Here, “aftermath” is something of a misnomer: Once the protagonist gets to know Xavier, no event or character in Audition is quite the same as they were when Kitamura first introduced them—least of all the narrator herself. This narrative shift isn’t necessarily a comfortable one for the reader, but the vertigo it inspires is essential to the novel’s impact. And Kitamura believes the experience is true to life: “When you look at somebody whom you know intimately, and they look like a complete stranger to you…it’s not just that you think, ‘Oh, this person has changed,’ or, ‘My understanding of this person has changed.’ I think it’s that your entire sense of reality, for a moment—it’s like the world spins around you. That destabilization is something I’m always interested in exploring in fiction.”

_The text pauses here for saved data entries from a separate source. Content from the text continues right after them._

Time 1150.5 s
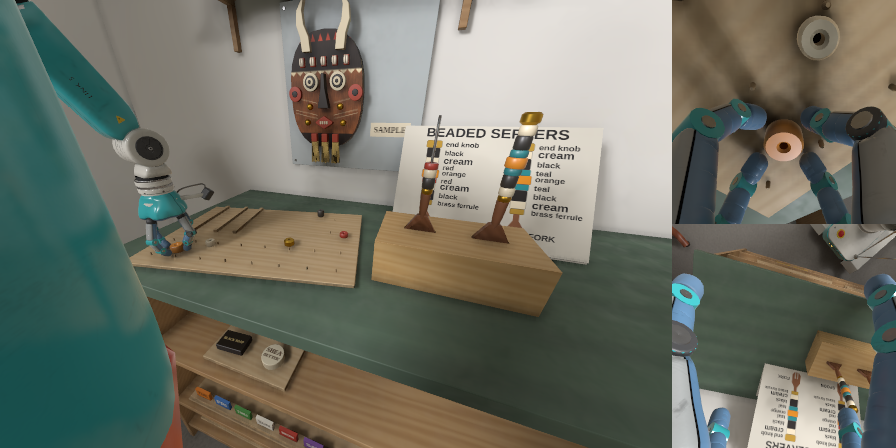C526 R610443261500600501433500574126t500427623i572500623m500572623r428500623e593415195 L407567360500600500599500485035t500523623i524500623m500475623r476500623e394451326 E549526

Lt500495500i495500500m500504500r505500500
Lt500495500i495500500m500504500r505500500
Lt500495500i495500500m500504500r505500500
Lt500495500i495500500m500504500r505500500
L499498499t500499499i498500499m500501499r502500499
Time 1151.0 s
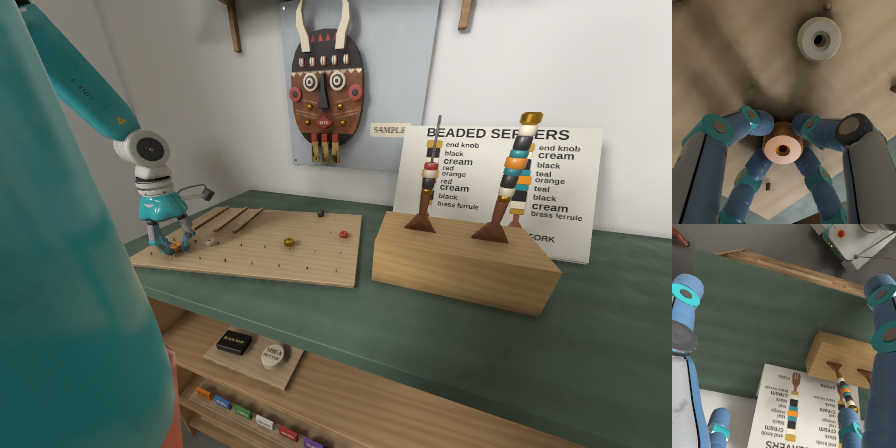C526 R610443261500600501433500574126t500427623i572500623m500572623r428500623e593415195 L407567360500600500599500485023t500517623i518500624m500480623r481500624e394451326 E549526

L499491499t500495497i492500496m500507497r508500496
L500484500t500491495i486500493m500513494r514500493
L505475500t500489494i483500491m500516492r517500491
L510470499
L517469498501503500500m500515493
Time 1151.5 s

Kitamura says she wrote the book so that audiences would have “a couple of different interpretations that are maybe even mutually exclusive, but that are, I hope, coherent and true.” Having read an early copy of Audition, I can confirm I’ve changed my mind about my own interpretation at least three times since turning the last page. (Even the book’s cover, with its euphoric pastel colors and chopped typeface, made me question myself.) But by being forced to assess and reassess those interpretations, I’ve come much closer to understanding Kitamura’s theories about authenticity and performance. As she puts it: “People often talk about the performative aspect of social media or self-presentation as if it’s inherently superficial. I actually think we find ourselves through performance. We find we exist in performance.” She concludes, “We’re performing all the time.”
Audition is out April 8, 2025 from Riverhead Books.